How imteresting Joan! And thanks also for the video of the poem reading!

I'd love to see (and hear) the migrating geese Joan and Leslie!


message 12: by Joan (new)

Joan This doesn’t relate to the poem, but the movie Fly Away Home was about geese migrating http://www.imdb.com/title/tt0116329/


message 13: by [deleted user] (new)

Greg, with regard to the grapes. I wonder if there if Frost is asking for the best weather for the grapes but still hoping for Autumnal weather in October. Does that make sense?

In the uk we have had some unexpectedly warm weather recently and I think a lot of people are getting nostalgic for some proper autumn days with jumpers, blankets, fires etc


message 14: by Leslie (new)

Leslie | 15985 comments Heather, when that happens here we call it "Indian summer" - do you guys have a name for it?

But regarding the poem, I think you're right that he is wanting 'proper' autumnal weather. I was also thinking about the mist - perhaps mist doesn't form unless the weather is just right, cool at night but above freezing.


message 15: by [deleted user] (new)

We also call it Indian summer. This year we seem to have had warmth but it's still been grey and rainy!


message 16: by Joan (new)

Joan I asked a old friend from Vermont, her family has been farming there for more than 200 years. She said that Concord grapes need a long cool fall to develop the best flavor - she doesn’t know if the same is true for wine grapes.

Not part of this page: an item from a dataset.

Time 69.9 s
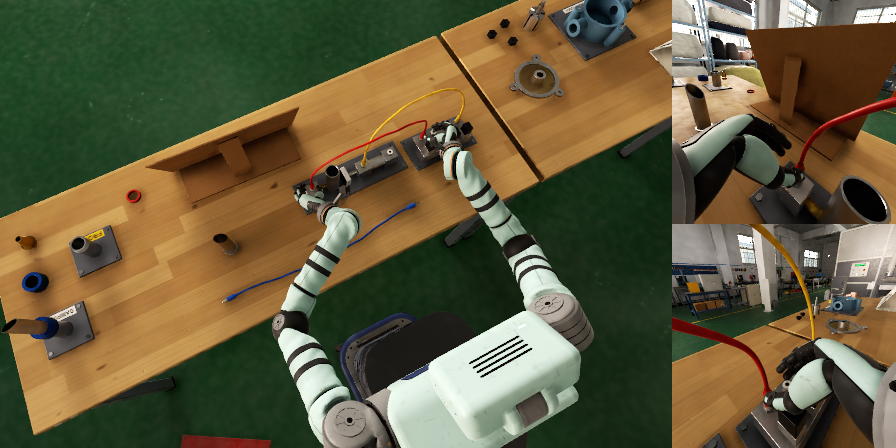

I feel that Frost is hinting at a parallel between a long, slow, mild October and a long, sweet late-middle age -misty enchantment before our November & final December.

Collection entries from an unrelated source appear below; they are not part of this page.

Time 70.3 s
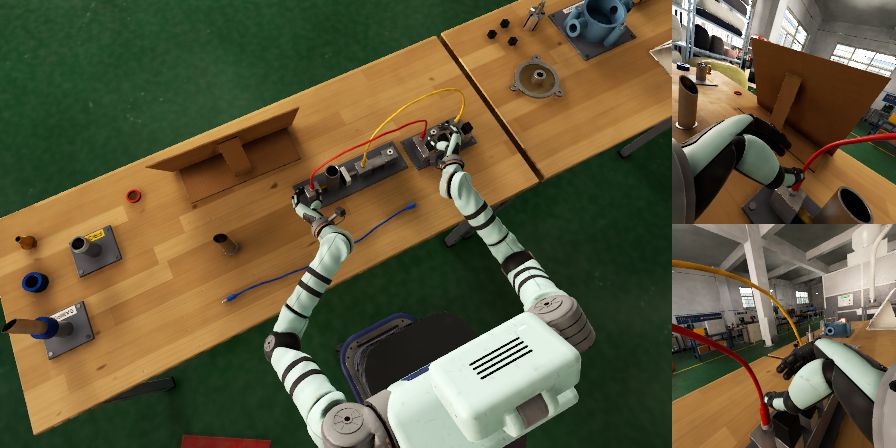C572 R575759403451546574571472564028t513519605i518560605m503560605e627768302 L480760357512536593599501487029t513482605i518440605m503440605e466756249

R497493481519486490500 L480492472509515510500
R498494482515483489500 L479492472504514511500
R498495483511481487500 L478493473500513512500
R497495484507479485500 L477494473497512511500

message 17: by Leslie (new)

Leslie | 15985 comments Joan wrote: "I asked a old friend from Vermont, her family has been farming there for more than 200 years. She said that Concord grapes need a long cool fall to develop the best flavor - she doesn’t know if the..."

Great thought about the metaphor of the season with a man's life Joan! And the lines:

"Begin the hours of this day slow.
Make the day seem to us less brief."


could also be understood in that way too.


message 18: by [deleted user] (new)

Thanks for that interpretation, Joan! I love it when people pick up metaphors because I'm a very literal person so I don't always notice them myself but I enjoy looking at other people's reading of poems


message 19: by B the BookAddict (new)

B the BookAddict (bthebookaddict) | 8315 comments Frost certainly had a gift.


message 20: by Greg (last edited Oct 17, 2017 06:16PM) (new)

Greg | 7684 comments Mod
Joan wrote: "I asked a old friend from Vermont, her family has been farming there for more than 200 years. She said that Concord grapes need a long cool fall to develop the best flavor - she doesn’t know if the..."

I love this Joan!! - this explanation rings true for me. I like your idea too Heather and Leslie, and it still could be true, but Joan's explanation really appeals to me.

The pleas for mist to retard the warmth of the sun seemed somehow important to me from the start. I sensed there was a metaphor for human aging in there somewhere, but I couldn't fully put together what it meant without this excellent inside info about grapes! As Frost lived in New Hampshire, it makes sense he might be thinking of Concord grapes. Thank your friend for us Joan - much appreciated! :)


message 21: by Susie (last edited Oct 17, 2017 06:09PM) (new)

Susie | 179 comments Wow...what a bunch of great comments!!

As far as the wine goes, 3 places I drive through are western Colorado, Southern Idaho and Eastern Washington, definite hot spots for wineries. I consider these places the high desert so it stays pretty warm during the days through October and into November. It really does cool off at night which is fine as long as no frost. I've driven through in the fall and they run huge fans to keep the warm air moving...

Love the bird talk...I follow a group trying to reintroduce the Whooping Crane and grow its population back from the brink of extinction. They will often take some of the eggs from the wild and incubate/raise the chicks with strict controls to release them. They use the ultralights every year to get the youngsters to Fl and back the first time, for added protection. After that most will then migrate with the Sandhills.